Cela faisait quelques années que je souhaitais vous interviewer. J’en ai trouvé l’occasion en voyant La Prisonnière de Bordeaux au Festival de Cannes…
Lors de la projection du soir, le son n’était pas assez fort, c’était énervant. Il aurait fallu mettre le son un peu plus fort, comme la salle était pleine. On perdait les ambiances du mixage, on avait les dialogues et la musique mais pas le reste. Mais comme j’avais Isabelle à gauche et Hafsia à droite, je ne pouvais pas me lever et le signaler, c’était trop compliqué…
Parce que vous avez une attention particulière au son dans votre conception du cinéma. J’ai l’impression que vous avez cette attention au son comme un David Lynch.
Peut-être mais je n’ai pas forcément vu tous ses films. Le son est aussi important que l’image, pour moi. C’est vraiment très agréable de travailler le son lorsque le montage image est fait.
Dans la plupart de vos films, je trouve qu’il existe une dimension sonore et surtout musicale fondamentale. La musique fonctionne de manière autonome, en particulier lorsque John Cale officie soit dans un style classique (Saint Cyr) ou bien très rock (Sport de filles). Cela complète l’histoire sans que cela soit redondant. Je pense que vous avez beaucoup travaillé cet aspect.
La musique est un véritable personnage. J’adore travailler la musique de film.
Dans La Prisonnière de Bordeaux, c’est un peu plus discret?
Non, en fait, c’était pour la première fois de la mélodie. Dans Sport de filles, comme la première partie du film est assez maladroite, s’il n’y avait pas eu la B.O. de John [Cale] qui m’a vraiment rendu service, pour rentrer dans le film…Autant j’adore la seconde partie, lorsqu’elle part en Allemagne, en revanche, dans la première partie, je n’étais pas en forme et heureusement que la B.O. de John est là pour nous embarquer dans le bon regard. Elle a pu rebuter des spectateurs mais je sais qu’elle est hyper importante pour nous montrer le film sous le bon angle, en suivant le caractère énervé de Gracieuse. J’aime la première séquence du film mais après, je sais que c’est Mathilde Muyard qui a un peu sauvé le film au montage.
Vous êtes très honnête par rapport à vos films, ce qui est très rare. On peut même se demander si cela ne va pas jusqu’à l’autodépréciation.
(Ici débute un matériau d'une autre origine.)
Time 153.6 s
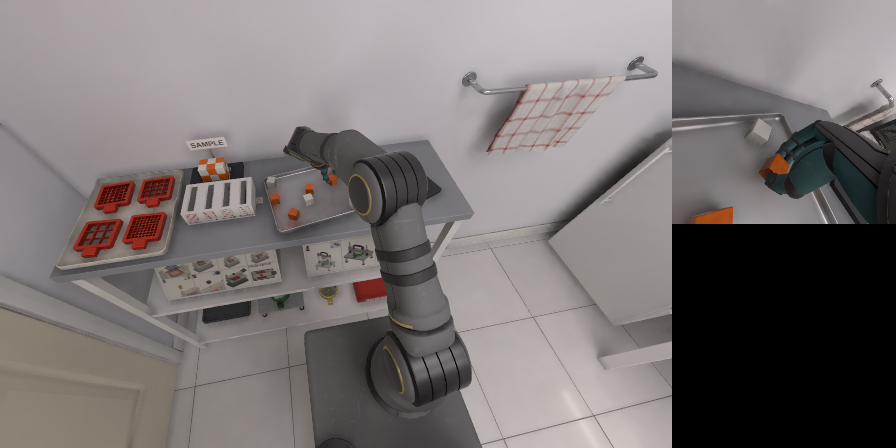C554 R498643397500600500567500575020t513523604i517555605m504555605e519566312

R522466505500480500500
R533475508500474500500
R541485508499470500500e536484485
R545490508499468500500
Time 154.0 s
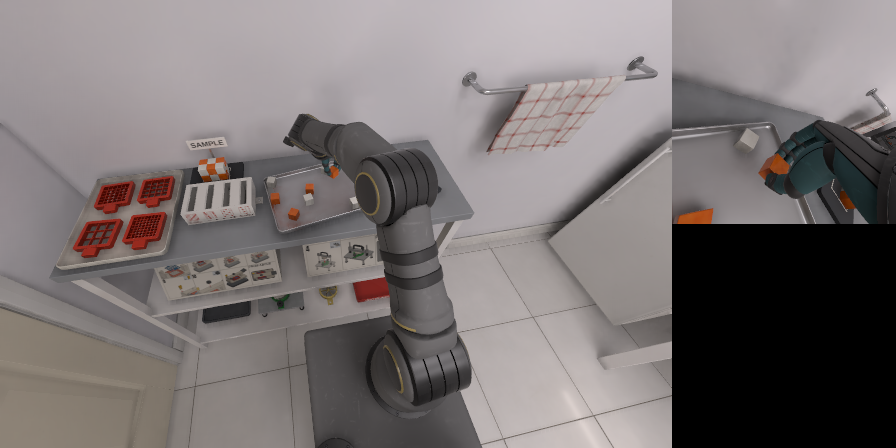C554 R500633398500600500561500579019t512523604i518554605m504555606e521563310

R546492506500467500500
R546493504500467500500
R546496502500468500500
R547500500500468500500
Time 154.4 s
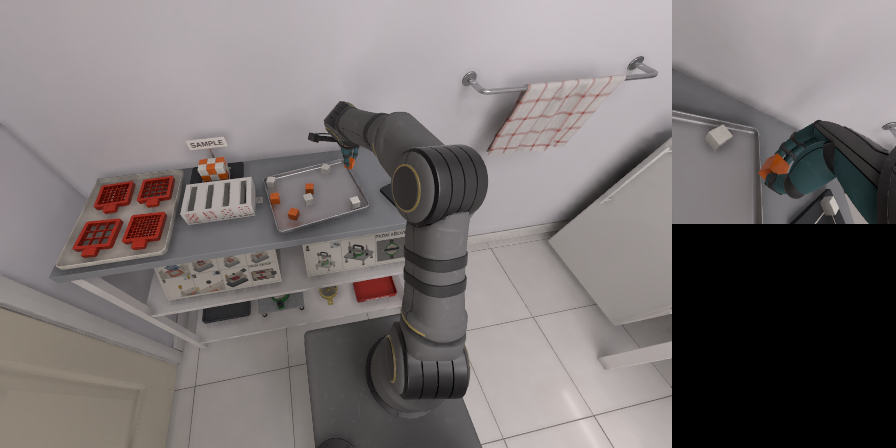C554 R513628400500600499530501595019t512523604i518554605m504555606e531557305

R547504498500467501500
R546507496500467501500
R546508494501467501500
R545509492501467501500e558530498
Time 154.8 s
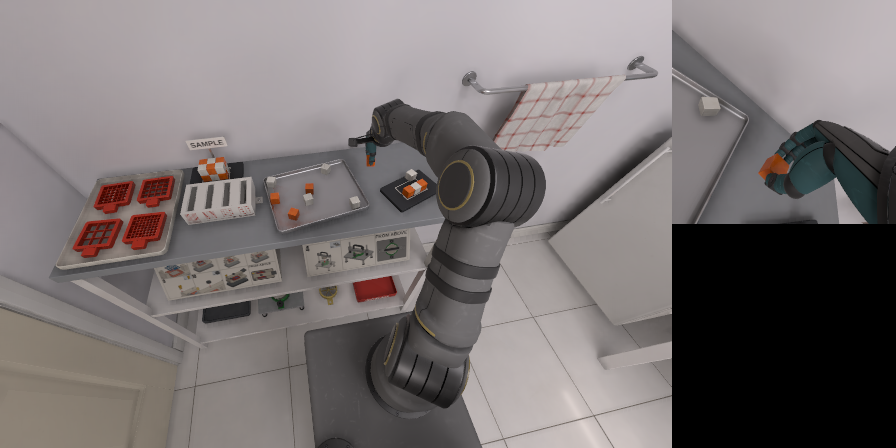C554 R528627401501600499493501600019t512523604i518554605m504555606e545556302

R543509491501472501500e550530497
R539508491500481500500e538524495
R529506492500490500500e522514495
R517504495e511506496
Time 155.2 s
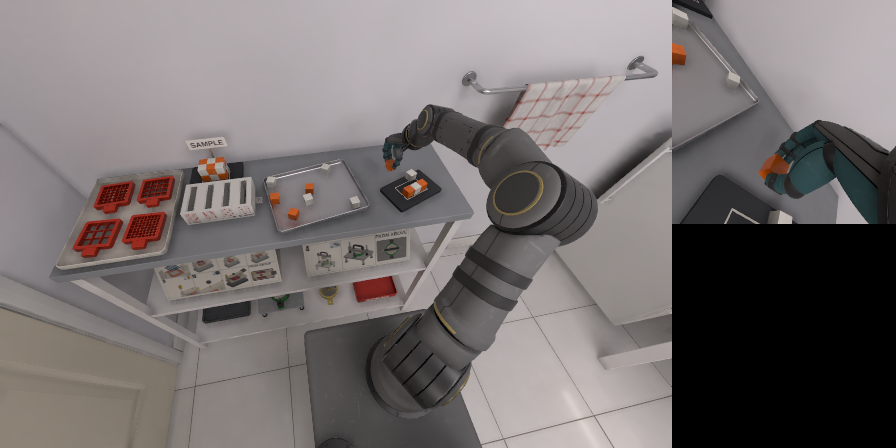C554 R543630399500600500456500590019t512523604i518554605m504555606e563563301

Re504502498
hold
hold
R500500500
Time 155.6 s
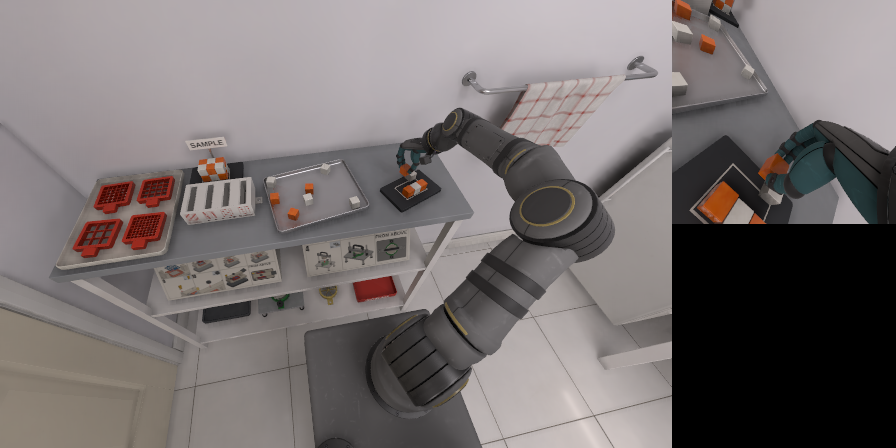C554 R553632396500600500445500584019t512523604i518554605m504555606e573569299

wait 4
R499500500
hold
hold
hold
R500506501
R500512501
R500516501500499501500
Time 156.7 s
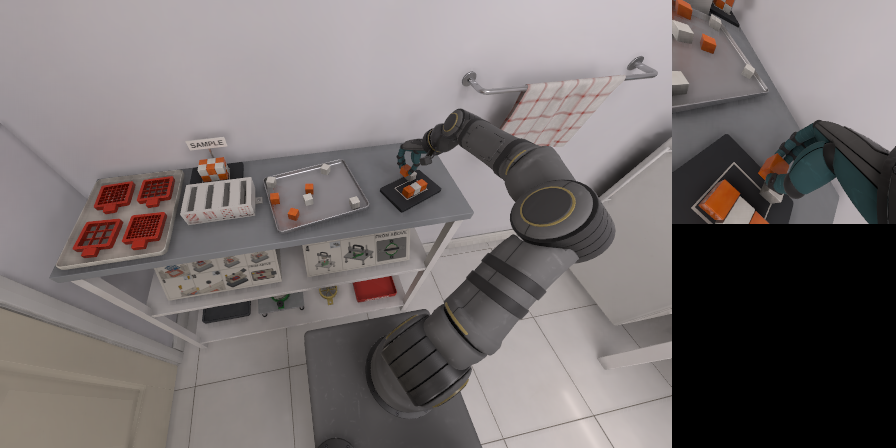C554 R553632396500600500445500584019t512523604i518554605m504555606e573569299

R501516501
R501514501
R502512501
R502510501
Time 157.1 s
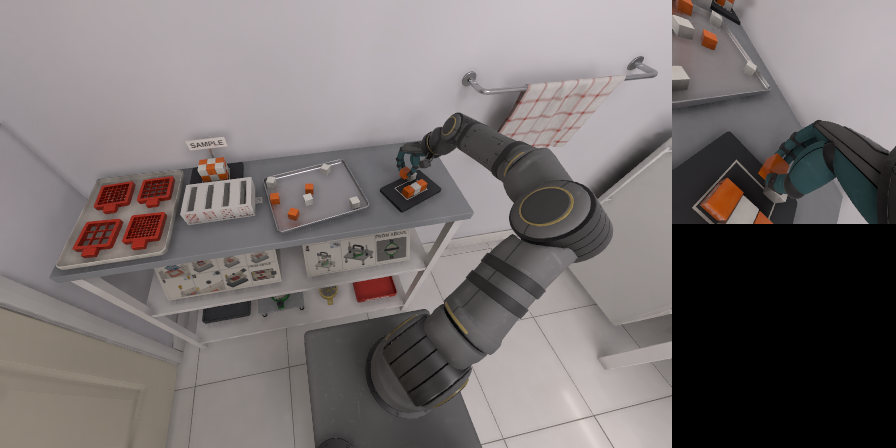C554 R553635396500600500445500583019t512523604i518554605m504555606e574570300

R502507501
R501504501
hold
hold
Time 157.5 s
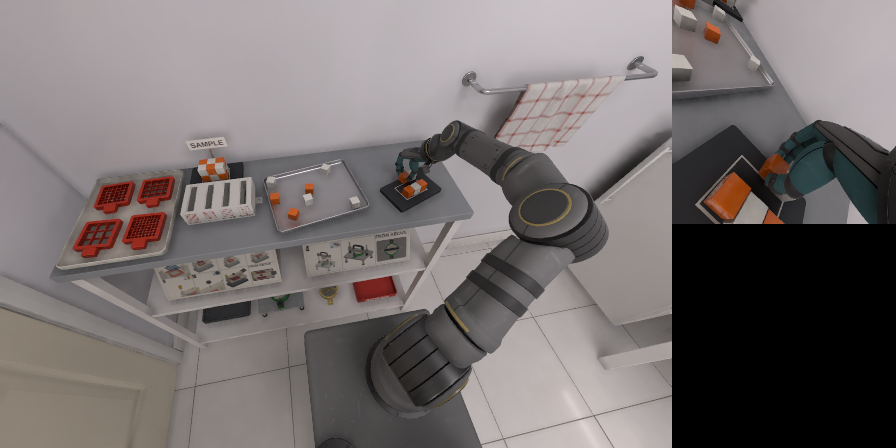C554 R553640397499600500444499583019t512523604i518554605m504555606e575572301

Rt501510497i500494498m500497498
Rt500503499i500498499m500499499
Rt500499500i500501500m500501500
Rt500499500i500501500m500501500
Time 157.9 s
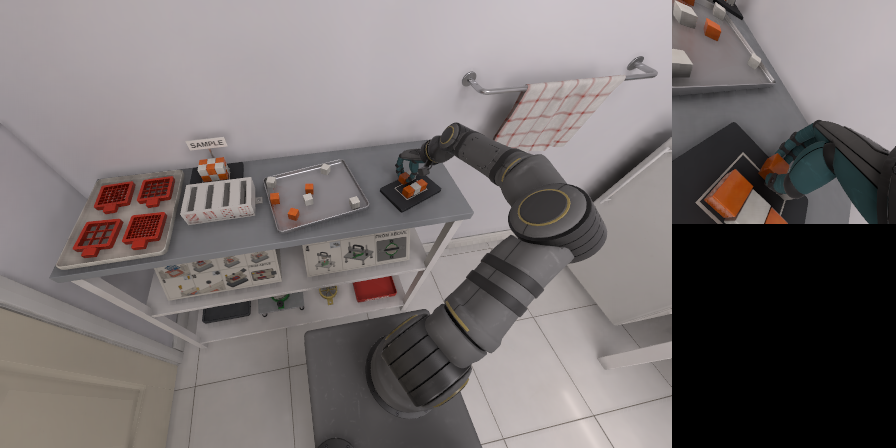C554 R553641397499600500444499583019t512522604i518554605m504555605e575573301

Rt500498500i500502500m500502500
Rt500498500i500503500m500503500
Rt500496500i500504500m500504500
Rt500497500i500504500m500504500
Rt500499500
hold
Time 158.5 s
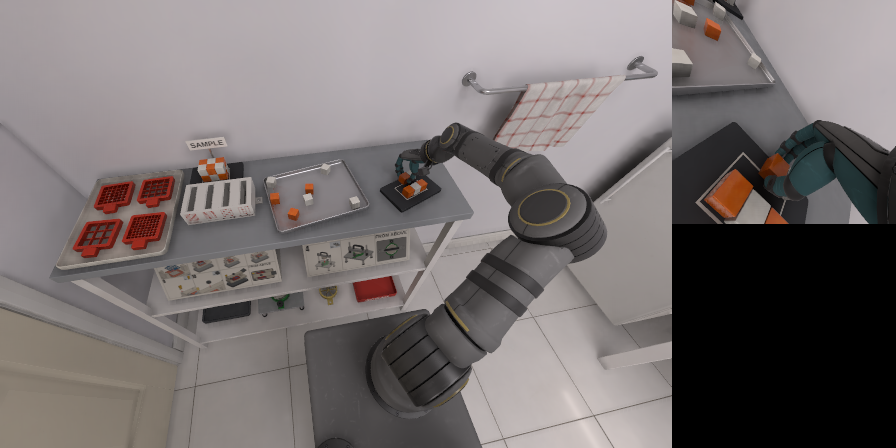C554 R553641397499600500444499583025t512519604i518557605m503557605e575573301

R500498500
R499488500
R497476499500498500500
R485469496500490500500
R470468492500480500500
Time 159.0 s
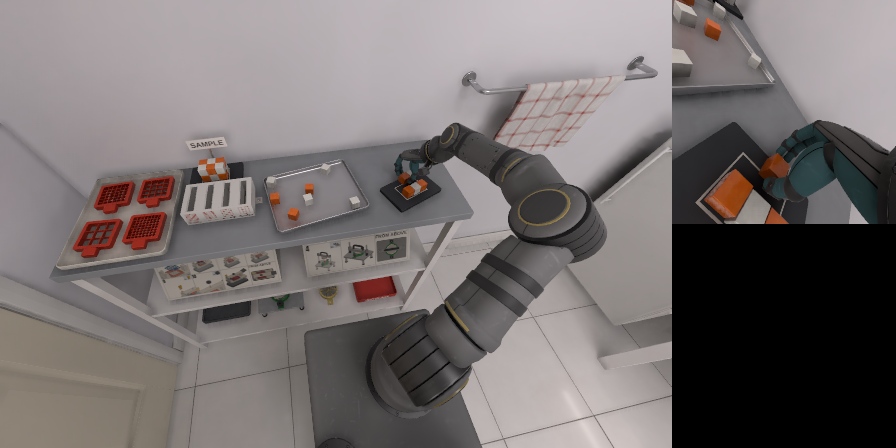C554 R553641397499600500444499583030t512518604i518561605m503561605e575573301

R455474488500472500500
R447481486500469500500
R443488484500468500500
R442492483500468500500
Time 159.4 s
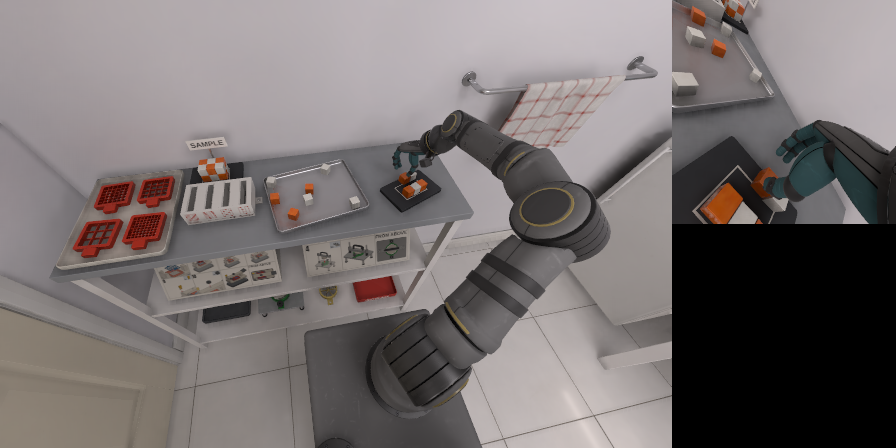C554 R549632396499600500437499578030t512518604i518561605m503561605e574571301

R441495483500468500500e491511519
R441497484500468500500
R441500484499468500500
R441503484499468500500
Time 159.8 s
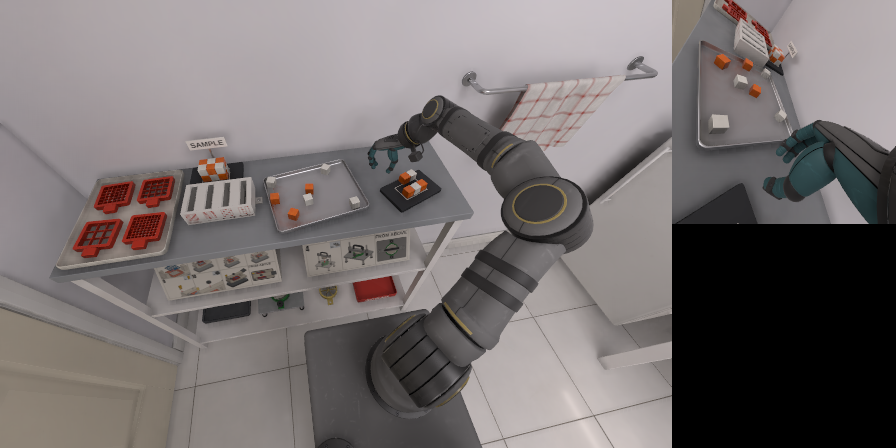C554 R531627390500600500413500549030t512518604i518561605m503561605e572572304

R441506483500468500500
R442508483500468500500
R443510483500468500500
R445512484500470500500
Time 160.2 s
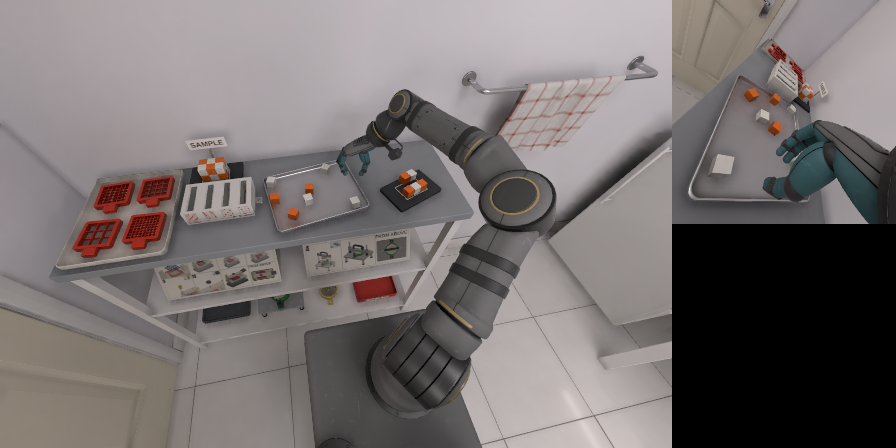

Par exemple pour Peaux de vache, votre premier film, vous avez raconté que vous n’aviez rien préparé et que cela s’annonçait comme une catastrophe. Il vous a fallu environ trois semaines pour rentrer dans le film.
Oui, parce que je n’étais pas prête. Je ne connaissais pas le plateau. Je ne savais pas diriger une équipe, gérer les gens. J’explique dans le livret du DVD que j’avais fait un court métrage juste avant, qui n’était pas bien car il était tout préparé mais je n’avais pas assez fait attention aux acteurs. Je m’étais occupée surtout du découpage. Du coup, je me suis dit qu’il ne fallait rien préparer pour Peaux de vache, pour garder le doute comme moteur vivant. En fait, cela ne marche pas non plus (rires). Il faut que ce soit un mélange. Donc oui, le premier mois a été très difficile, tout le monde voulait se barrer!
Heureusement ils sont quand même restés!
Oui et le film, il est bien. Le scénario était un peu faible mais le film n’a pas bougé, il a les mêmes défauts et les mêmes qualités qu’il y a quarante ans.
Il tient surtout par la mise en scène, pas vraiment par le scénario…
Oui et il tient aussi par les trois acteurs.
C’est vraiment le film qui vous a révélée. Vous avez mis un peu de temps, plus de dix ans, pour revenir au cinéma avec Saint Cyr, même si vous avez fait des téléfilms marquants comme Travolta et moi.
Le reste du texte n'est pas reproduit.